GET / # directory listing is recursive
GET /Namespace/ResourceName/111233-44844

with a relative link? one. bliss.

GET /?walk=Namespace,ResourceName,111233-44844 

as far as i can make out, three really nice consequences fall out of this design.

  • we don't have to download every item in turn to get to a page. this is the biggie.

  • we can do state transfer and smuggle state inside the relative path, and the client is totally oblivious to it. if you already have query params, this is a little moot, but it's worth mentioning anyway.

  • the third consequence is a little more involved. in filesystem like protocols, there's a 'conflict' between expressing operations in terms of do(filename) and do(directory, filename). some operations work on the file (like updating or fetching) and others (delete and create) work on the directory. meanwhile, when every operation accepts relative paths as well as absolute paths, every operation ends up being expressed as do(base, filename, which is kinda neat.

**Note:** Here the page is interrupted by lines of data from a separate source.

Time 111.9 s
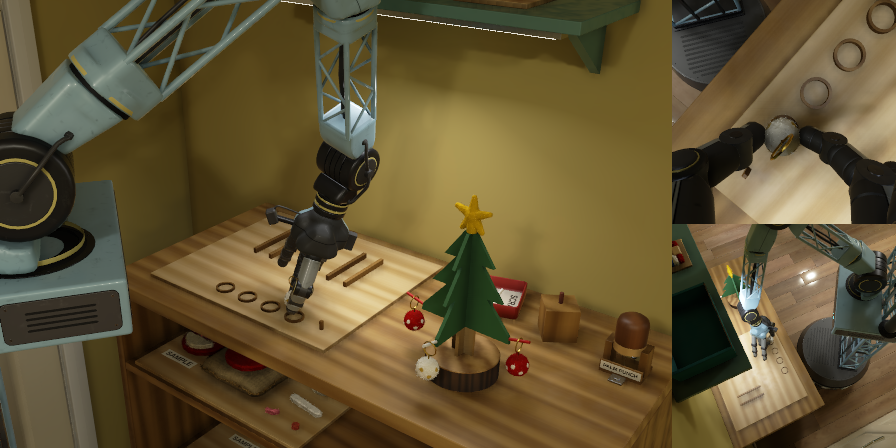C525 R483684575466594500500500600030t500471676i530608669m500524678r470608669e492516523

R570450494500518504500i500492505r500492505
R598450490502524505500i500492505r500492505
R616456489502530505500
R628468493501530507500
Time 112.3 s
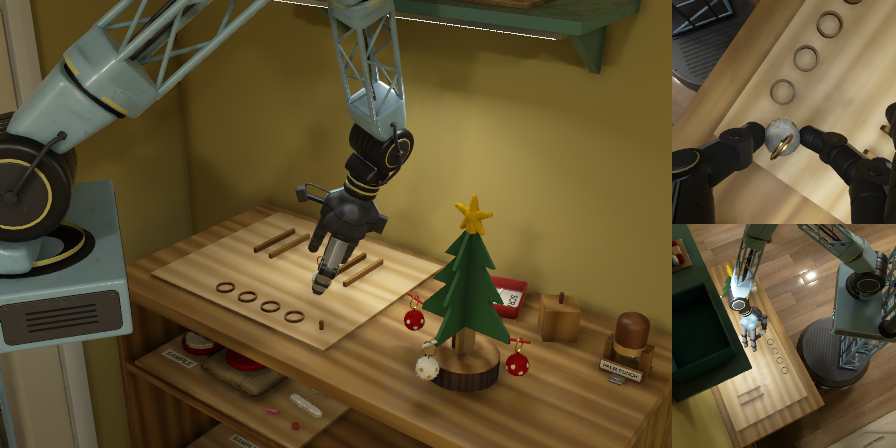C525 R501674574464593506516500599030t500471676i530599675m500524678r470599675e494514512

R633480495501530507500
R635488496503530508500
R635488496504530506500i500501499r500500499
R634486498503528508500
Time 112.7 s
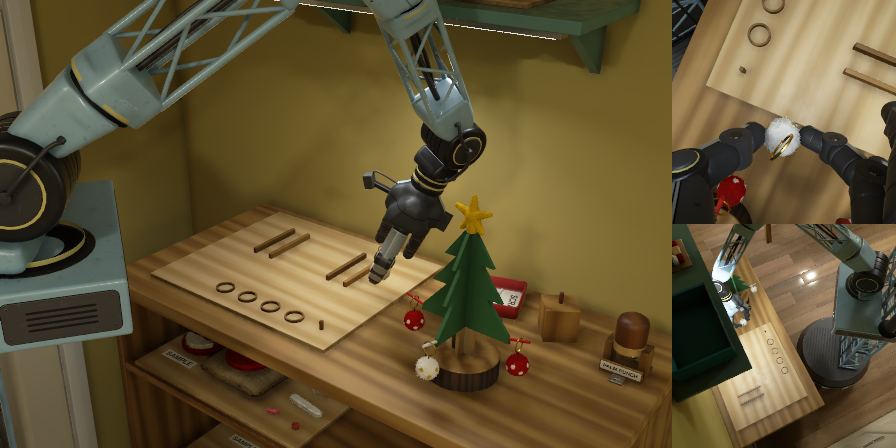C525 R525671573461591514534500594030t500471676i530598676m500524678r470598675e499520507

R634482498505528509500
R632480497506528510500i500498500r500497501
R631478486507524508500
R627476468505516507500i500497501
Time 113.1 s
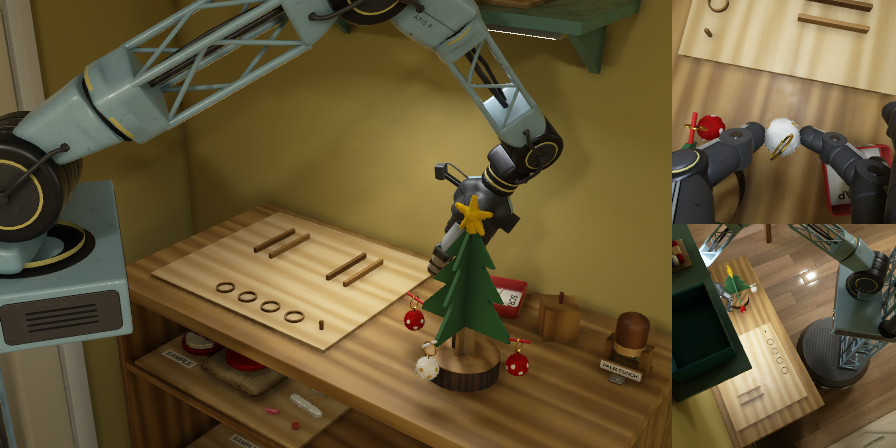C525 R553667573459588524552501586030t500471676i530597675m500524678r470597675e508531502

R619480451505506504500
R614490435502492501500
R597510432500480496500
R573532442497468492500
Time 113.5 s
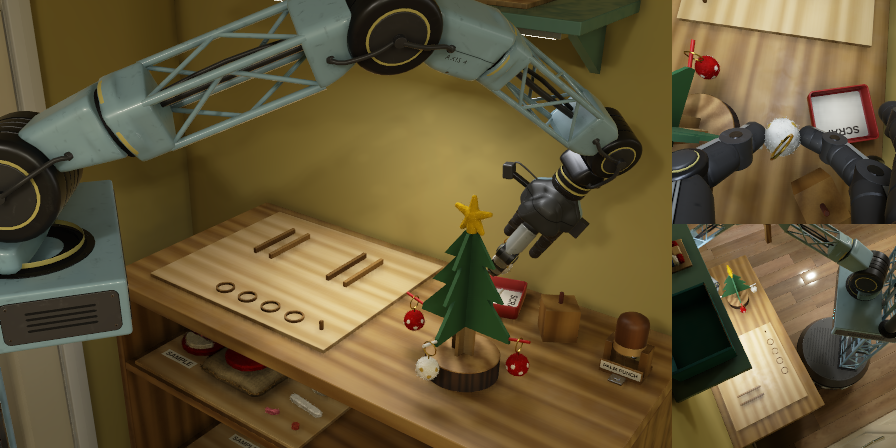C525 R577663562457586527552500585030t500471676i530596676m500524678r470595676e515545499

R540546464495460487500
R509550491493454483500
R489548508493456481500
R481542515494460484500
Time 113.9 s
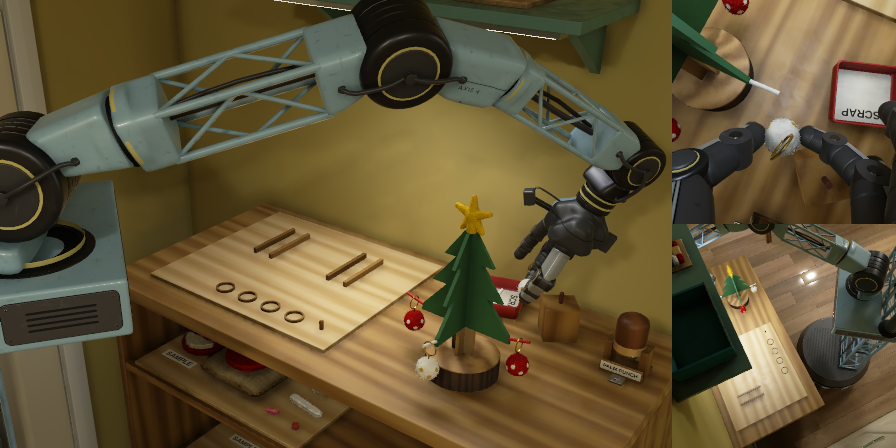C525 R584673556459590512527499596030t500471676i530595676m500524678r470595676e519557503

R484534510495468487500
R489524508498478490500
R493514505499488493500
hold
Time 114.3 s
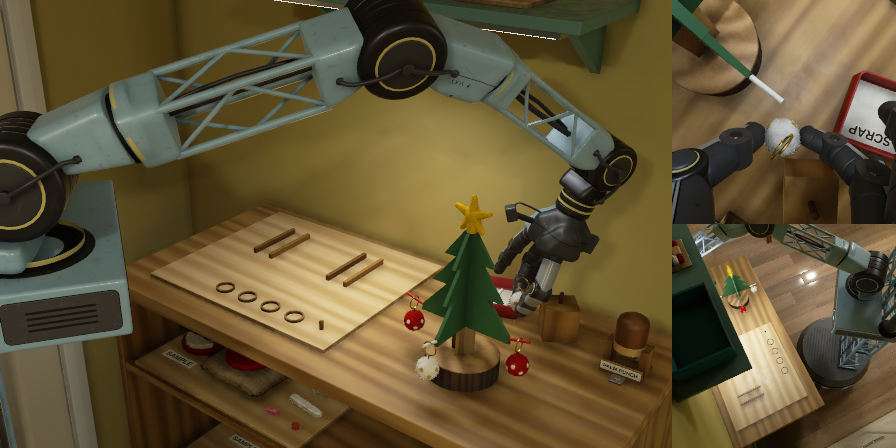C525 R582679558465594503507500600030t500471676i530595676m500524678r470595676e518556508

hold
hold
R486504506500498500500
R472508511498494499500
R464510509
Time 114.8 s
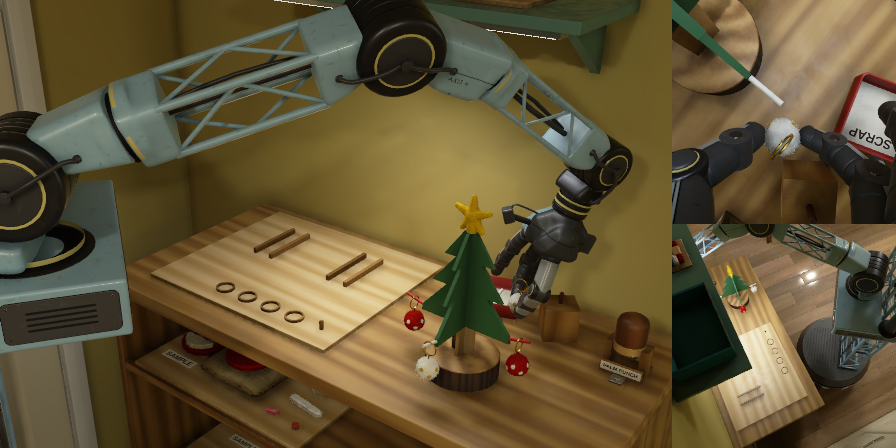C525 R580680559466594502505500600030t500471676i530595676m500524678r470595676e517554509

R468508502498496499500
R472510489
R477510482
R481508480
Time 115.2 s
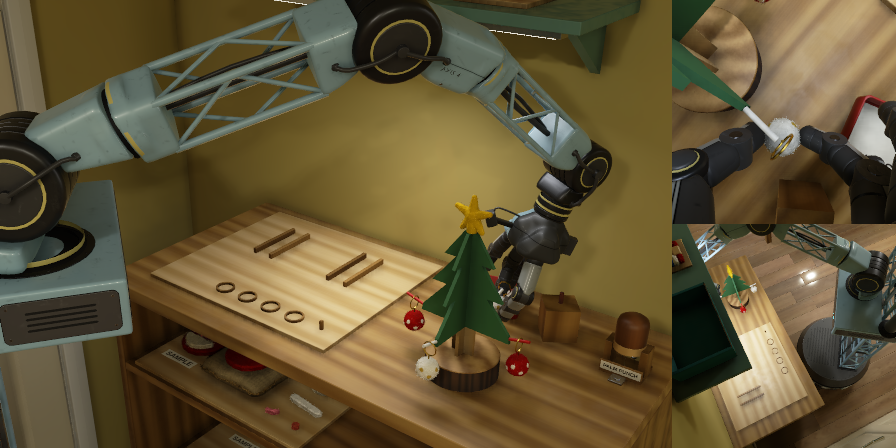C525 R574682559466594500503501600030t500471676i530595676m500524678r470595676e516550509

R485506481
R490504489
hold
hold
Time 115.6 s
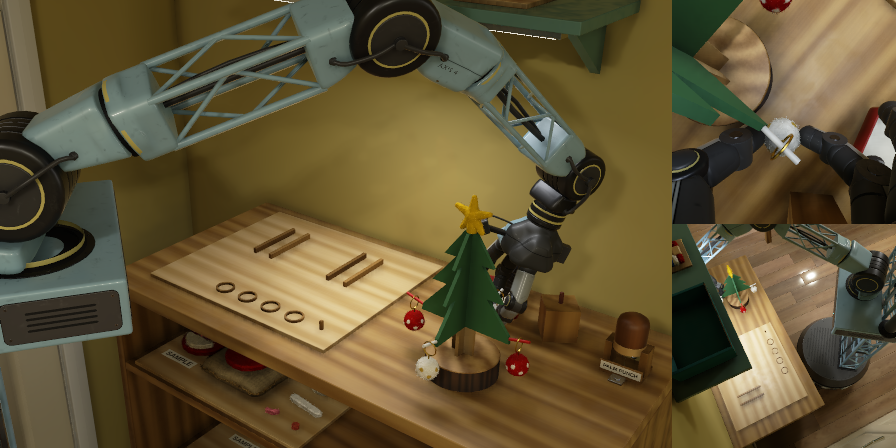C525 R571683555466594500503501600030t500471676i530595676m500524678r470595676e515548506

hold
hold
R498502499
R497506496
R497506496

the first consequence is the biggest one. now, yes, you might be saying "well, you can just hardcode the urls in the client" and my brother in christ, that is not what a hypermedia system is. the relative url might not resolve so neatly in a real world example.

the point is that a client gets to pretend it's hardcoding urls, but it's actually hardcoding names of links to follow. heh heh heh. i'll make you bastards restful one day.